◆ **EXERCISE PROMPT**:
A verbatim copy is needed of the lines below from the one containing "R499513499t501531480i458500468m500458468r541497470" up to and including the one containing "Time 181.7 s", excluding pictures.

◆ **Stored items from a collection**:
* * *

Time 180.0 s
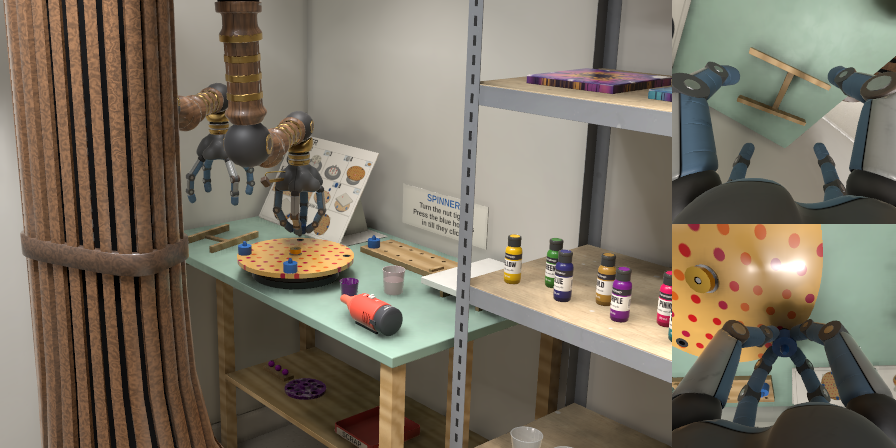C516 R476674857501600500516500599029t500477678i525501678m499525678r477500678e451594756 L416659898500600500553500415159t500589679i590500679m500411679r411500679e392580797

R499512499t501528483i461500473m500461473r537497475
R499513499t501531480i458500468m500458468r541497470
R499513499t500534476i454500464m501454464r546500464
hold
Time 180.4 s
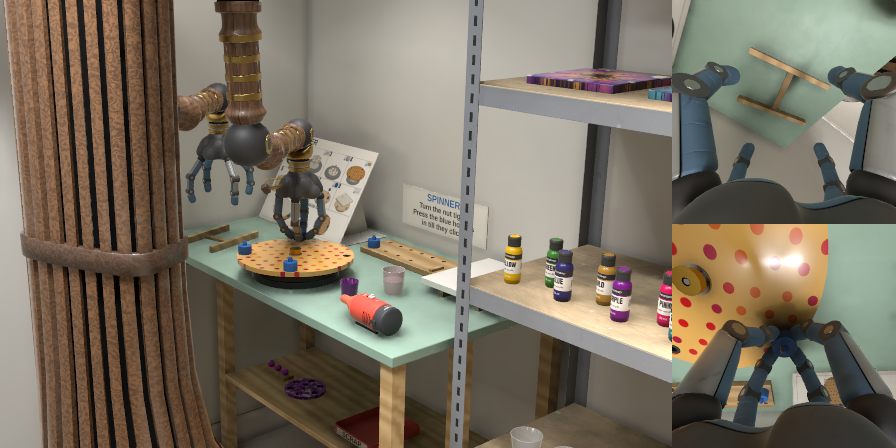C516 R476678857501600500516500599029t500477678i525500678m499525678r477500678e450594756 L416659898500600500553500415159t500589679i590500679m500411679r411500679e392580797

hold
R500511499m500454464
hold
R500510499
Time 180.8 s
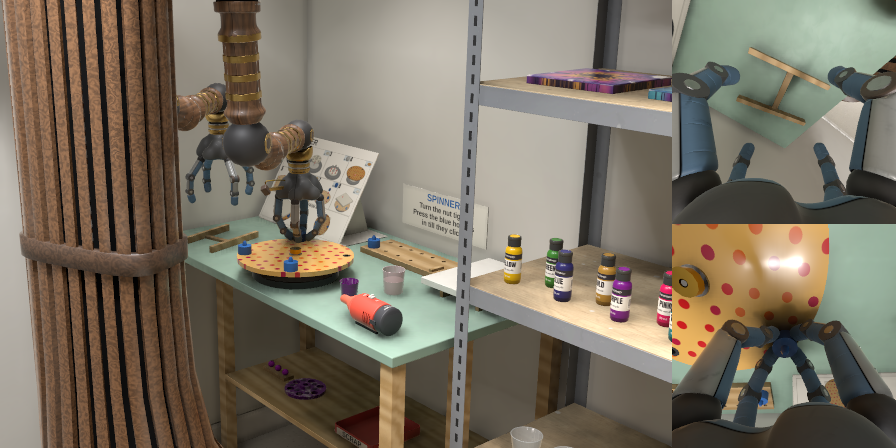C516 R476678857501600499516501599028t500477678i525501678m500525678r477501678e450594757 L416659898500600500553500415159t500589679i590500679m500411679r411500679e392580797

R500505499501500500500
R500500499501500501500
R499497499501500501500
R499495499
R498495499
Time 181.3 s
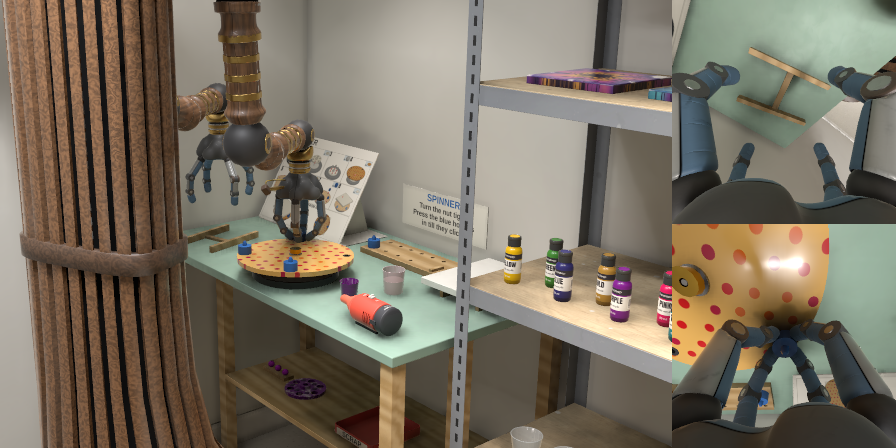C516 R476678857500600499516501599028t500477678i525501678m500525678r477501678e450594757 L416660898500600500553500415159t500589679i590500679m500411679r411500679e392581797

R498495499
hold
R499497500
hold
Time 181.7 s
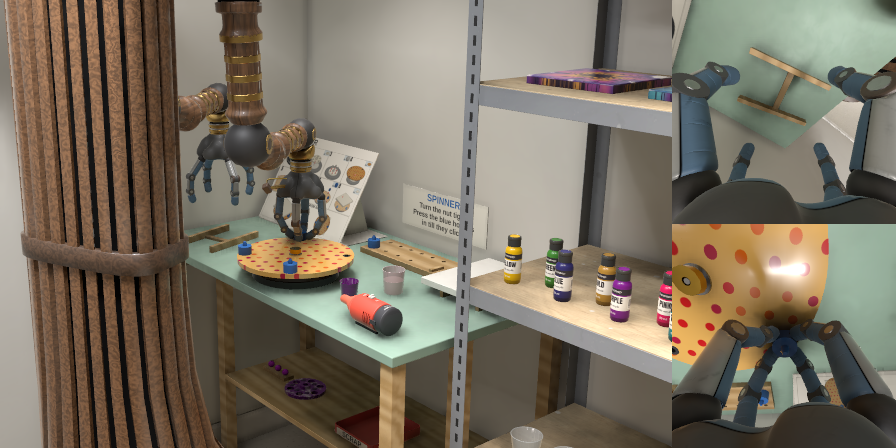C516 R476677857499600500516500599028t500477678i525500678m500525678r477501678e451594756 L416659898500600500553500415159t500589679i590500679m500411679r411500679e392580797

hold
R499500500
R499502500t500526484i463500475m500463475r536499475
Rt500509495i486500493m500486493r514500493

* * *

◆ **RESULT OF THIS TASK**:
R499513499t501531480i458500468m500458468r541497470
R499513499t500534476i454500464m501454464r546500464
hold
Time 180.4 s
C516 R476678857501600500516500599029t500477678i525500678m499525678r477500678e450594756 L416659898500600500553500415159t500589679i590500679m500411679r411500679e392580797

hold
R500511499m500454464
hold
R500510499
Time 180.8 s
C516 R476678857501600499516501599028t500477678i525501678m500525678r477501678e450594757 L416659898500600500553500415159t500589679i590500679m500411679r411500679e392580797

R500505499501500500500
R500500499501500501500
R499497499501500501500
R499495499
R498495499
Time 181.3 s
C516 R476678857500600499516501599028t500477678i525501678m500525678r477501678e450594757 L416660898500600500553500415159t500589679i590500679m500411679r411500679e392581797

R498495499
hold
R499497500
hold
Time 181.7 s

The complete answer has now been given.